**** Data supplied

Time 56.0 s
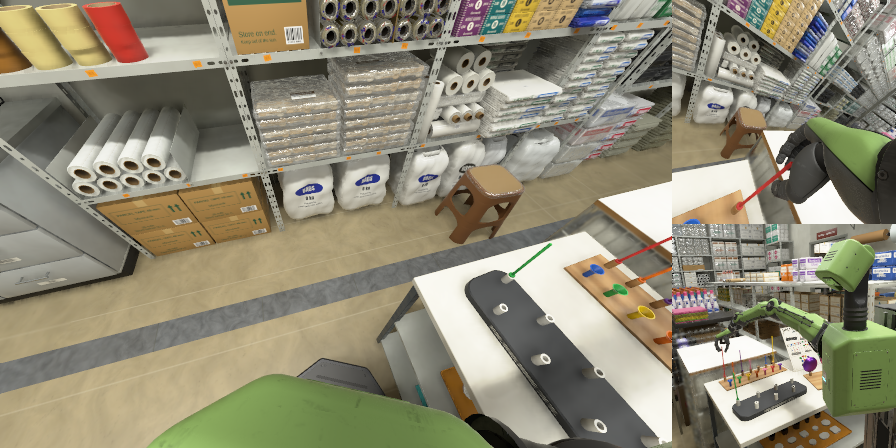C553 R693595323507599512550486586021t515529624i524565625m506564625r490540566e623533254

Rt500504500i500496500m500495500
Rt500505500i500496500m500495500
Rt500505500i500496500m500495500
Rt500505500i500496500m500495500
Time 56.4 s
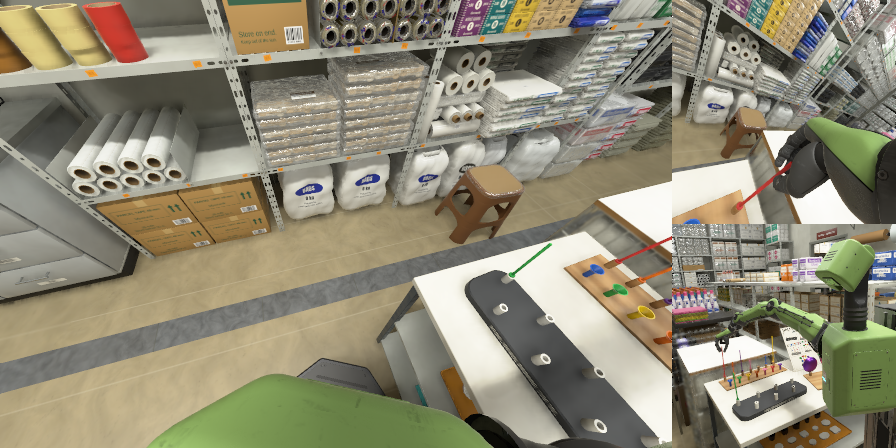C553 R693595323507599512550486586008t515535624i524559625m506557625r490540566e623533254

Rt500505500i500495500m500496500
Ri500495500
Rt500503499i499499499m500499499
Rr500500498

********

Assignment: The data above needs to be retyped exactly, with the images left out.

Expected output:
Time 56.0 s
C553 R693595323507599512550486586021t515529624i524565625m506564625r490540566e623533254

Rt500504500i500496500m500495500
Rt500505500i500496500m500495500
Rt500505500i500496500m500495500
Rt500505500i500496500m500495500
Time 56.4 s
C553 R693595323507599512550486586008t515535624i524559625m506557625r490540566e623533254

Rt500505500i500495500m500496500
Ri500495500
Rt500503499i499499499m500499499
Rr500500498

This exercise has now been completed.